Level Design Emotion:
- Scale, shape, and colour evoke certain feelings in the player
- Amelia Schatz, to create a feeling of triumph in Uncharted, had her levels start out in small, tight caves to put pressure and tension on the player. When the player finished the level, the cave opened out to a grand view of the environment
- Break the level into a bunch of sections, decide what theme needs to be represented in each part, then decide the emotion the player should feel, and design the level around that.
- Level design has to gel with the mechanic of the game
Level Design Identity:
- The places you’re in should provide a context for the player’s identity
- The tasks the level asks you to do should fit thematically with the player character. The action of killing should be easy in some scenarios, difficult in others, etc
- Designing spaces is also designing rules of behaviour
Portal by Valve
Portal is a game that contains a lot of narrative storytelling through level design, even though the levels themselves seem so bleak. The first half of the game takes place in a laboratory which is clean and sterile, while a computer voice, Glados, guides you through the game’s mechanics. Everything about the environment is strictly controlled, and so your actions feel very limited so what the test requires. Even the colour and lighting reflects this: white and blue colours, harsh lighting, nowhere to hide.
Halfway through the game, however, when you escape extermination by Glados’ hand, you also escape the testing rooms. The game opens up as you try and escape the rest of the facility, and becomes a lot more messy and detailed, showing exposed pipes and stations where employees once worked. The lighting and colour turn rusty orange that show danger, but also allow for deep shadows to hide in, and your movements, while still linear level design, feel less restrictive as you are now defying what Glados wants you do to.
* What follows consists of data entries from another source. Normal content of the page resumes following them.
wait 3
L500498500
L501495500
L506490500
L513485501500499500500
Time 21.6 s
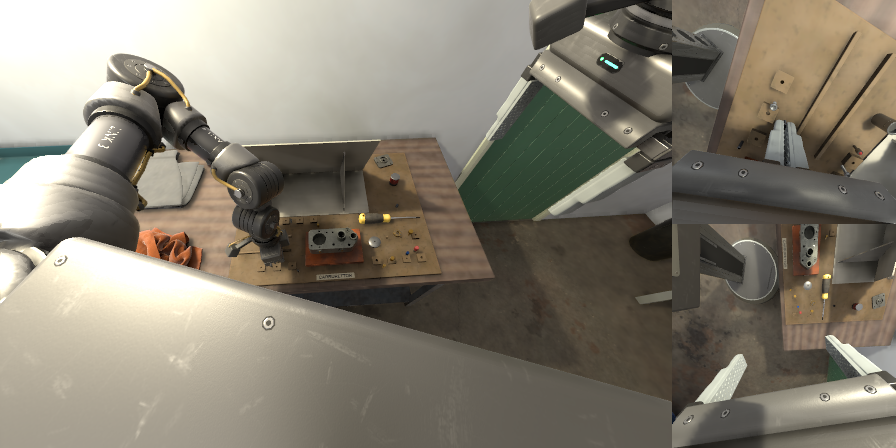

At the very end of the game, when you finally escape the facility, the game opens up to reveal the outside world, complete with natural lighting and a final, wide open space. This is designed for a sense of relief and triumph in the player.
Reflection:
This week was all about worldbuilding, as before anything else you must have a world to build from. It especially helped me to understand how worldbuildings and mechanics intersect, as well as why worldbuilding is important from a marketing perspective. Finally, the level design aspect further inspired me – I wanted to make something where the world itself helped the player to learn through playing. I realised I’m tired of long-winded tutorials! This is not the kind of game I strive to make. Starting a game should be as satisfying as finishing one.